One of the difficulties written about in becoming truely empathetic is how we can "borrow" the true feelings of the patient, if physicians themselves have never experienced the same or similar stories. And even if the physicians did, might not their own individual past history, their own strengths and weaknesses affect their understanding of their patient's suffering? It is difficult but there is no doubt that not to provide empathy to a patient represents a great absence in the relationship and can have consequences for the patient's health. Empathy is the way to therapeutically and spiritually "connect" to the patient. This connection, if and when it occurs, is felt both on the part of the patient and also the physician. In fact, physicians will tell you that at the moment of this connection the physician may experience "goose-bumps", this event having such a physiological effect.

More on empathy later. ..Maurice.

2 Comments:

At Friday, March 04, 2005 5:49:00 AM, Anonymous Bob Koepp said...

The "meaning" of words is certainly fluid over time, and while a the sweet scent of a rose doesn't depend on what words we use to name fragrant buds, communication needs some stability of meaning.

Traditionally, sympathy did not imply "feeling shared with the sufferer as if the pain belonged to both persons." Consider that one can sympathize with another who has stubbed his toe without experiencng any pain in that extremity. One can sympathize with the hungry even if one's own belly is full.
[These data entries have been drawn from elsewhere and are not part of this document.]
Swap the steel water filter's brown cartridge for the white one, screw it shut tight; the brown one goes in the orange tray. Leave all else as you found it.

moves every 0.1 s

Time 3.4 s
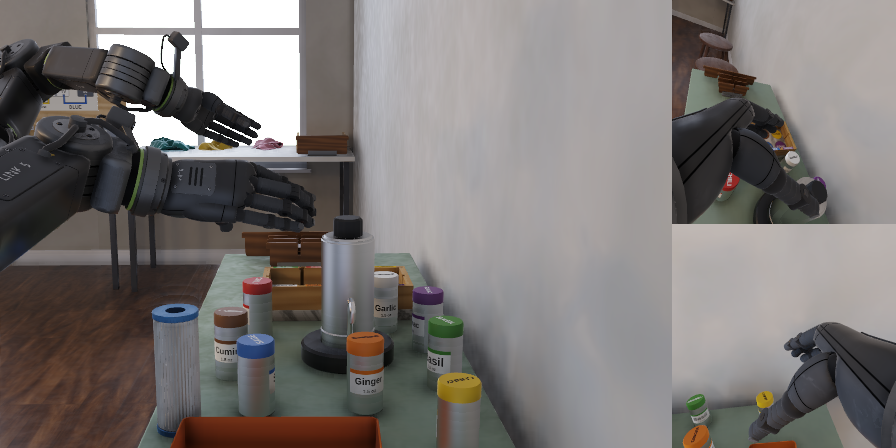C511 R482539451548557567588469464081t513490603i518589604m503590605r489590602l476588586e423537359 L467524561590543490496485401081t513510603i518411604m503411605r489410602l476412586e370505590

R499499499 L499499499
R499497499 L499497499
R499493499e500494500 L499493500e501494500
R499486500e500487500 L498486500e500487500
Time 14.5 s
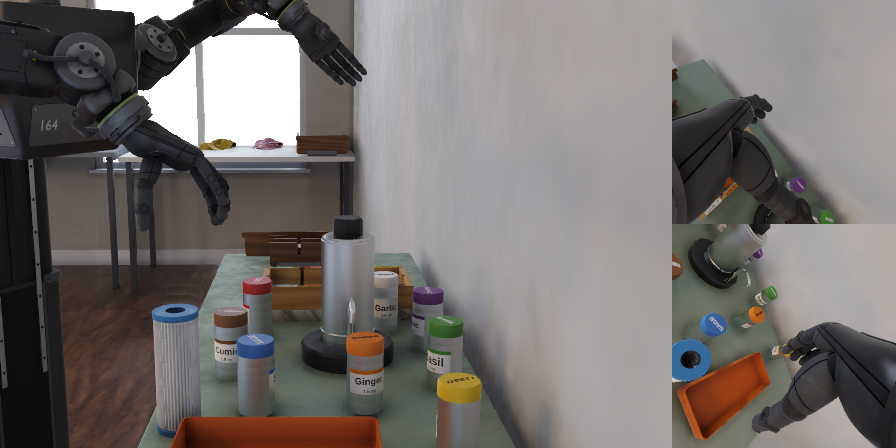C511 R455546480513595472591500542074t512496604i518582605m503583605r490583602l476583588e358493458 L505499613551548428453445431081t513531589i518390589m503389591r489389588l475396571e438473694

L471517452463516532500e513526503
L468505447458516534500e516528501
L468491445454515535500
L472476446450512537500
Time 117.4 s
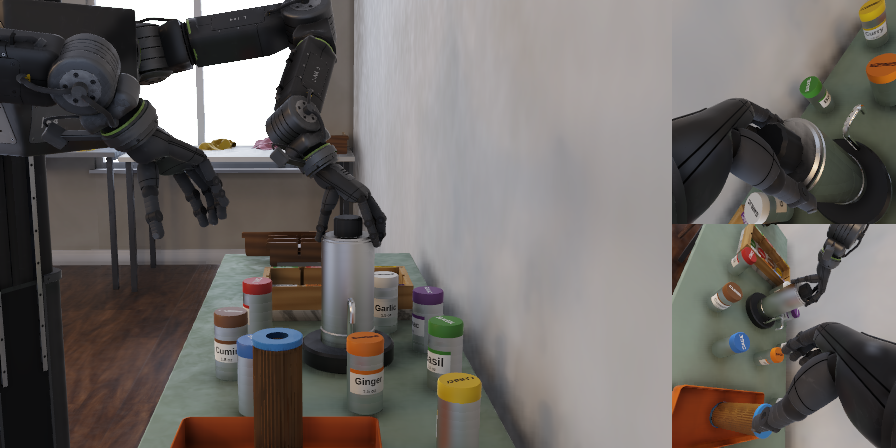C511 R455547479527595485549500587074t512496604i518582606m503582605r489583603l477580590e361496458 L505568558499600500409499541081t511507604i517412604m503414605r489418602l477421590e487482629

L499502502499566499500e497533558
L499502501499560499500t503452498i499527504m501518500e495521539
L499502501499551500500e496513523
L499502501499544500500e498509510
'Empathy' as a word and concept has a much shorter history than 'sympathy', but was initially used to signify just the sort of "shared feeling" that is now being attributed to 'sympathy'.

Of course, people will continue to use terms as they wish, to make whatever didactic points they wish. In the present case, it seems people are assigning new connotations to 'empathy' in order to promote normative views about communication between doctors and their patients. And in the end, just as with flowers, the quality of the communicative relationship matters more than the name we append.

 
At Friday, March 04, 2005 7:09:00 AM, Blogger Maurice Bernstein, M.D. said...

Bob, there is no doubt about the "fluidity" of meaning with time. I suspect as the meaning of empathy has been emphasized as representing the more emotionally objective expression, sympathy, in turn, has become more subjective.

In any event, you are quite right "the quality of relationship" is the most important but when the way the quality is achieved is complex, we probably need one word to express the process. ..Maurice.